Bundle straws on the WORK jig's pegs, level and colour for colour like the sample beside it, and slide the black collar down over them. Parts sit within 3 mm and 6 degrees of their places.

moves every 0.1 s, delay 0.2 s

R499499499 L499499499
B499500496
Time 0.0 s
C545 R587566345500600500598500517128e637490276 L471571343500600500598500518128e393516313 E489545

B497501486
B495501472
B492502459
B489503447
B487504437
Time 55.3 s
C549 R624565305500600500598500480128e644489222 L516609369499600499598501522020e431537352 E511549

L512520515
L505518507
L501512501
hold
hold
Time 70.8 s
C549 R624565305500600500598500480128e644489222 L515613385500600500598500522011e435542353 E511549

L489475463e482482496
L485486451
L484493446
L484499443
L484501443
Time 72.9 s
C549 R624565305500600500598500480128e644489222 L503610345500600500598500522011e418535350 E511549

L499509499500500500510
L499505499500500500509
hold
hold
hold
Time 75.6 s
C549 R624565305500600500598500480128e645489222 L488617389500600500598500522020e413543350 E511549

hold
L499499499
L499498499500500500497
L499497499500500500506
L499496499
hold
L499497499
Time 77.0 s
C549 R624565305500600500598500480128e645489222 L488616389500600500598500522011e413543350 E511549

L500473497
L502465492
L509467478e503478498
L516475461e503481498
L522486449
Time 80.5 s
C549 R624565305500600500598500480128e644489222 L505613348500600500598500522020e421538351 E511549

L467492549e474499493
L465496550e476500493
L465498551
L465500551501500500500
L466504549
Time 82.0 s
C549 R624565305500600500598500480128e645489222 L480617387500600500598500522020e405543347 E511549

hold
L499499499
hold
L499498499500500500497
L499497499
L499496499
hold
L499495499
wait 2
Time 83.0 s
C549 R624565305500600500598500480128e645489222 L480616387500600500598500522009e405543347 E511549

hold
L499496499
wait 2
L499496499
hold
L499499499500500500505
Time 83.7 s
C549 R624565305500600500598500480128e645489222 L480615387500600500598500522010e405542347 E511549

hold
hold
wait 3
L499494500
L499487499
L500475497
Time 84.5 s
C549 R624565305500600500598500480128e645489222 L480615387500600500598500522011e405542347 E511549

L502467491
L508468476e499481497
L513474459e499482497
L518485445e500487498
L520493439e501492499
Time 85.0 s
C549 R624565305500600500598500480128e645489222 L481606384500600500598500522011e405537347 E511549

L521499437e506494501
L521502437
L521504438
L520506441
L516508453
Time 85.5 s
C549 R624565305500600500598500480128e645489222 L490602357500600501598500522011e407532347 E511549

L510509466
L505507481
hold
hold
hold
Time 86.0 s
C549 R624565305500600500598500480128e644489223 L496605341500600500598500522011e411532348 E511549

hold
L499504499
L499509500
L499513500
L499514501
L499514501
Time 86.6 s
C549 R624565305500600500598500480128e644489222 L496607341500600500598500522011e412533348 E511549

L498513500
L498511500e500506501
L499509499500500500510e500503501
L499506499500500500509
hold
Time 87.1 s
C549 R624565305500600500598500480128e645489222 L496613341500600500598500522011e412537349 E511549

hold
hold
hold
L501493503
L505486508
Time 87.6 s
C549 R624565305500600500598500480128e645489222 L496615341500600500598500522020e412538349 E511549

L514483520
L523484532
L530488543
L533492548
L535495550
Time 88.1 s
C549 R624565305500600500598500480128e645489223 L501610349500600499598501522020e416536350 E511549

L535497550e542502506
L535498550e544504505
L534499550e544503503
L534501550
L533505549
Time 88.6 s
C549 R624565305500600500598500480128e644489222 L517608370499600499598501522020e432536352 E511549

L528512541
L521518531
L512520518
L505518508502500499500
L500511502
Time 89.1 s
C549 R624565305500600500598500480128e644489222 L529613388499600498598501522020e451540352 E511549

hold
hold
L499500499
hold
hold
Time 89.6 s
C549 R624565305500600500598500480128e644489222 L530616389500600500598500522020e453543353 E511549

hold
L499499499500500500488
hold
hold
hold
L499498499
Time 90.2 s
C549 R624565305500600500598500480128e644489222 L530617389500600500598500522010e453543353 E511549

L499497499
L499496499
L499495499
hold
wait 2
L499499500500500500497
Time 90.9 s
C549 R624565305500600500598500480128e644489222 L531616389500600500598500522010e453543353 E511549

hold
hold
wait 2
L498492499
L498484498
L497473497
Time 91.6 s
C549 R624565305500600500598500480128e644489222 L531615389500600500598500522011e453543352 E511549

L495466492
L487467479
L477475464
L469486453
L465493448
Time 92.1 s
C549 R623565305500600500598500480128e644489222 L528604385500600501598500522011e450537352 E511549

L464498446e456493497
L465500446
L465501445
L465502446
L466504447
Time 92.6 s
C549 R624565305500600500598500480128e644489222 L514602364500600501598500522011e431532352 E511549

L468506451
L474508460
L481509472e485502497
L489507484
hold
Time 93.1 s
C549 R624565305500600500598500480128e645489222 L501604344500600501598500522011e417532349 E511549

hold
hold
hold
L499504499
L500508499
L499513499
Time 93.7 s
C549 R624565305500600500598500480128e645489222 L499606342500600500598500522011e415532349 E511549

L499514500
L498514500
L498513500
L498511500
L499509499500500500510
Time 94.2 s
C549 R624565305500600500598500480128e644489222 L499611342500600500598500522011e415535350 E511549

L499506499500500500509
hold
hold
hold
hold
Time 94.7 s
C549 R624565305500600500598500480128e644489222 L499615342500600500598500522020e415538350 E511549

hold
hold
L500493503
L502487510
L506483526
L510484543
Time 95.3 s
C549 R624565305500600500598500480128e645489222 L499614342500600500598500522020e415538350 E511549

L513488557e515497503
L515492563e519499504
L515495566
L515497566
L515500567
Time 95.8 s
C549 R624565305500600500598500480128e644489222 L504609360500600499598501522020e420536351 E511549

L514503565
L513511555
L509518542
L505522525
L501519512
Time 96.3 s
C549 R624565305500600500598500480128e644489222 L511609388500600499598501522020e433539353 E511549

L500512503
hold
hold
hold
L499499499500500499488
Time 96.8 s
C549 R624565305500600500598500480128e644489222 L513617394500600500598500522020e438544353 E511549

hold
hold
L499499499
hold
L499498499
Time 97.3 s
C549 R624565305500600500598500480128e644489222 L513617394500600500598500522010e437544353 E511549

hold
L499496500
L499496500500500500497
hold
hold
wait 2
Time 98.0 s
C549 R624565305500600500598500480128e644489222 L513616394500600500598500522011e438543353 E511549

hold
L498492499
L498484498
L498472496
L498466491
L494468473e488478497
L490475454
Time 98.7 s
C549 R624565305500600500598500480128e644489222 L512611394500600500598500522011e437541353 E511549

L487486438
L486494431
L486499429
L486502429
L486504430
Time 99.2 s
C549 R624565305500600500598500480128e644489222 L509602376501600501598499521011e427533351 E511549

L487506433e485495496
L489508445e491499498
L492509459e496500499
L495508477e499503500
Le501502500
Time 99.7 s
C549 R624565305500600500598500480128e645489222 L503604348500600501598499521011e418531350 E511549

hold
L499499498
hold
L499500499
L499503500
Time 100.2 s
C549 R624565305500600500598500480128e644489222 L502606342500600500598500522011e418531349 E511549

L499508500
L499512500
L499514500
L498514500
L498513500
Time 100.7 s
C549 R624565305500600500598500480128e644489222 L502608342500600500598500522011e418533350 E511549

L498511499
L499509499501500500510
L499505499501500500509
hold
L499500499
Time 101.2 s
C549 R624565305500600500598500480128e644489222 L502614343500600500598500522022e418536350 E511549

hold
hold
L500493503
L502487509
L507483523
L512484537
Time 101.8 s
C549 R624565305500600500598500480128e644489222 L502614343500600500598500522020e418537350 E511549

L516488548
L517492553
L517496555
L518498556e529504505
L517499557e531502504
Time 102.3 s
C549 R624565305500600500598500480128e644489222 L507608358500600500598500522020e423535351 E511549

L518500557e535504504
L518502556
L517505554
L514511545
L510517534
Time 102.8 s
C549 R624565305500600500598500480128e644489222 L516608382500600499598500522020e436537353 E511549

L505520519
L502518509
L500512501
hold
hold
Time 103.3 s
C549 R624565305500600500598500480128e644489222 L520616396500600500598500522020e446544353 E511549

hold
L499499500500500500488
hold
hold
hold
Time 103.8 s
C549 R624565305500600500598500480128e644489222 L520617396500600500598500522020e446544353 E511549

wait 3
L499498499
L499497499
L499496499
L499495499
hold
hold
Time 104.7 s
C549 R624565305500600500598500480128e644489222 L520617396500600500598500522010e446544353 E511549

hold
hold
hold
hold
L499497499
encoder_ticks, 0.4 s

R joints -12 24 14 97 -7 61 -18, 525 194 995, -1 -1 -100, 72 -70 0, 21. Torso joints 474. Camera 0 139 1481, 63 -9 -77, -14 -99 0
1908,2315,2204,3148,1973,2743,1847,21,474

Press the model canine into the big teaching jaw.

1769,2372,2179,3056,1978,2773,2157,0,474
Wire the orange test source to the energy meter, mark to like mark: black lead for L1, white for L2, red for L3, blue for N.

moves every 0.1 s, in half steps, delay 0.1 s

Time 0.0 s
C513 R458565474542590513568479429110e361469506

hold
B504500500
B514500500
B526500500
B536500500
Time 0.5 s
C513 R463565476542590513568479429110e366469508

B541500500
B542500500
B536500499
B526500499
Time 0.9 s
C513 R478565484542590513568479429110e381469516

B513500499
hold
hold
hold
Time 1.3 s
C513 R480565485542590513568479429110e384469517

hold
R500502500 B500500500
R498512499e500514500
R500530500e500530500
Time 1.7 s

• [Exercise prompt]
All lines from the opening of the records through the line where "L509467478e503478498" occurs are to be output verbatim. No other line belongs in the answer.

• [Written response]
Bundle straws on the WORK jig's pegs, level and colour for colour like the sample beside it, and slide the black collar down over them. Parts sit within 3 mm and 6 degrees of their places.

moves every 0.1 s, delay 0.2 s

R499499499 L499499499
B499500496
Time 0.0 s
C545 R587566345500600500598500517128e637490276 L471571343500600500598500518128e393516313 E489545

B497501486
B495501472
B492502459
B489503447
B487504437
Time 55.3 s
C549 R624565305500600500598500480128e644489222 L516609369499600499598501522020e431537352 E511549

L512520515
L505518507
L501512501
hold
hold
Time 70.8 s
C549 R624565305500600500598500480128e644489222 L515613385500600500598500522011e435542353 E511549

L489475463e482482496
L485486451
L484493446
L484499443
L484501443
Time 72.9 s
C549 R624565305500600500598500480128e644489222 L503610345500600500598500522011e418535350 E511549

L499509499500500500510
L499505499500500500509
hold
hold
hold
Time 75.6 s
C549 R624565305500600500598500480128e645489222 L488617389500600500598500522020e413543350 E511549

hold
L499499499
L499498499500500500497
L499497499500500500506
L499496499
hold
L499497499
Time 77.0 s
C549 R624565305500600500598500480128e645489222 L488616389500600500598500522011e413543350 E511549

L500473497
L502465492
L509467478e503478498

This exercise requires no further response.